From David Thornburg at The Pulse:

Recent pronouncements from Washington regarding math education have suggested that pedagogical points of view don’t matter in the teaching of mathematics. For example: "There is no basis in research for favoring teacher-based or student-centered instruction," Dr. Larry R. Faulkner, the chairman of the panel, said at a briefing last Wednesday. "People may retain their strongly held philosophical inclinations, but the research does not show that either is better than the other."

Well, actually, Larry, if you read the “Rising Above the Gathering Storm” document (National Academies Press, 2007) you will likely be shocked to learn that, in fact, there are two methodologies proven to improve math proficiency: Statewide specialty high schools (e.g., IMSA) and inquiry-driven project-based learning (e.g., constructionism.) Now it may well be that Dr. Faulkner has more reliable sources than those at the National Academy of Science and other groups that contributed to this 591 page report on the challenge faced by the US in the areas of science and math education. However, let’s assume for the moment that the National Academies tend to use fairly reliable folks to generate their reports. In this case, then Faulkner is simply flat out wrong. There IS research showing that one methodology is better than another, and I just cited it. The fact that this research was reported by the same government that claims it does not exist is a puzzlement at best, and an example of the “big lie” at worst. Faulkner’s strategy seems to be that, if you lie to the American public loudly enough, it will believe you.

8 Responses to “Some thoughts on math”

  1. There seems to be a dearth of links/quotes that represent the other side of the debate. Let me know if you need any.

  2. Matthew, absolutely. I just thought these two were interesting. Send ’em my way (or, better yet, blog about them and link to this post)!

  3. Wow!

    Apparently Mr. Tabor is an expert on all subjects, mathematics learning as well.

    Perhaps he should disagree with Dr. Thornburg or Dr. Schank on The Pulse where their original articles reside.

    I look forward to his proof that algebra is connected to GDP.

  4. Gary,

    Thanks for the kind words – I’m pleased that you’ve recognized all that I have to offer. I lament that it came so late in the education debate, but I’ll let bygones be bygones. Let’s move forward.

    When I made my comment, I meant that I’d cull some of the better relevant bits so we could see the arguments on both sides. I didn’t suggest that I’d write them myself.

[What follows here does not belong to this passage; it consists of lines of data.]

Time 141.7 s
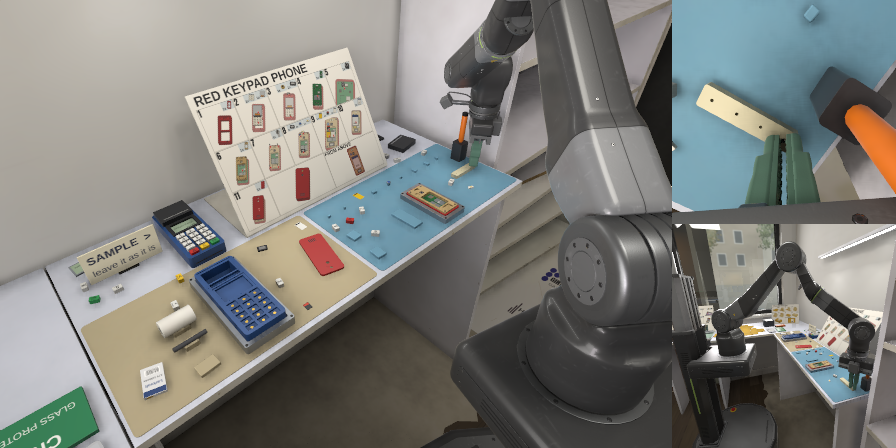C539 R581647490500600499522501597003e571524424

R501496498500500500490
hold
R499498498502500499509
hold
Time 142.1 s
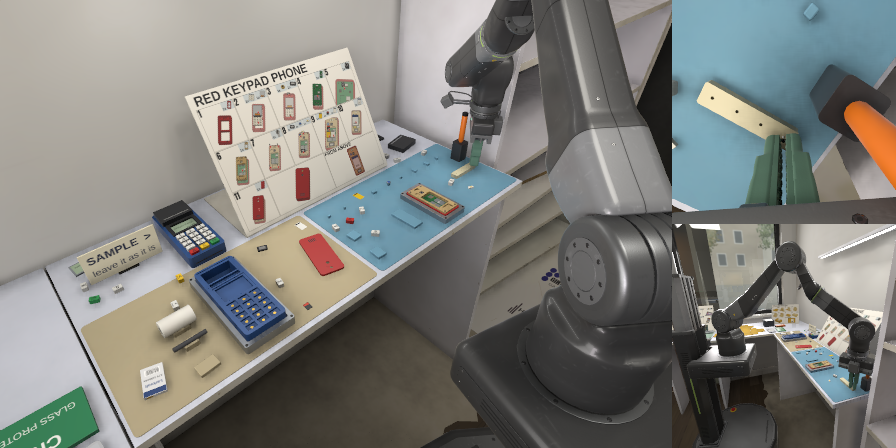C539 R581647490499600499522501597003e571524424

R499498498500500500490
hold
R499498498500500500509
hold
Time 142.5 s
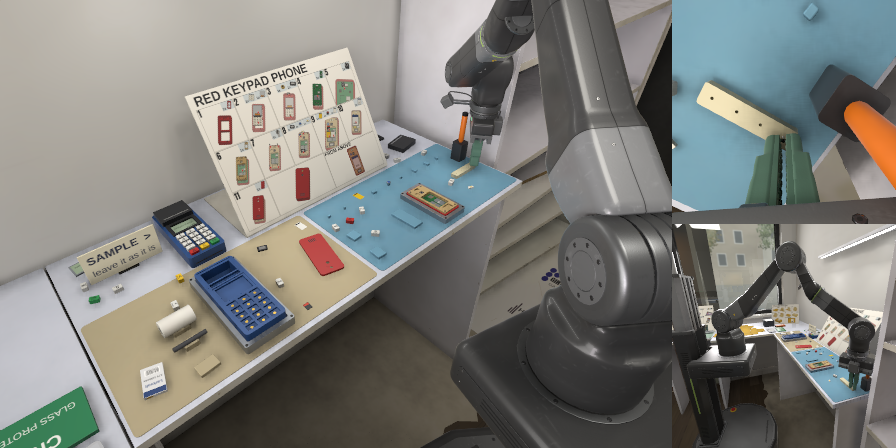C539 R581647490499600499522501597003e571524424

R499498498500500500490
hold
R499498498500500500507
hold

    Swing-and-a-miss, Gary.

  5. Swing-and-a-miss, indeed, Gary.

  6. I think that he is missing a lot of what the basis of mathematics gives students. A lot of students don’t realize how much math they do on a daily basis; just because they don’t specifically need or remember everything they do in Algebra II, doesn’t mean its not going to help them latter on in life. It is merely the building a foundation of mathematics, which they will use throughout their entire life.

  7. I’m perhaps not the best to counterargue — I use quite a bit of constructivism in my teaching, and work with an all-constructivism program in the summer. Two points though:

    1. “Connections with work” is not the only way to make grab students — presenting a piece as an exploratory puzzle rather than some raw procedure can work just as well. Many attempts at incorporation of real-life context are very forced, and frustrate more than interest the students who have to deal with a “word problem”.

    2. Some topics are scaffolds. Today in my class we are throwing around wads of paper and timing them, then using parametric equations with the quadratic formula to work out their velocity. While this is a “real-life” use of the quadratic formula, it can’t really be taught simultaneously — the lesson is simply using what was already learned. It’s like the Karate Kid not understanding wax-on, wax-off; eventually there *is* a payoff, and it can’t always be rushed in.

  8. Very interesting discussion I am a inspiring math major at GVSU and I headed towards an education degree. When I go to ask for help from my friends or from other educators (friends) and math is not their majors. They look at me as if I was speaking Spanish! So I agree with your statement that nobody knows/cares about math in their adult life.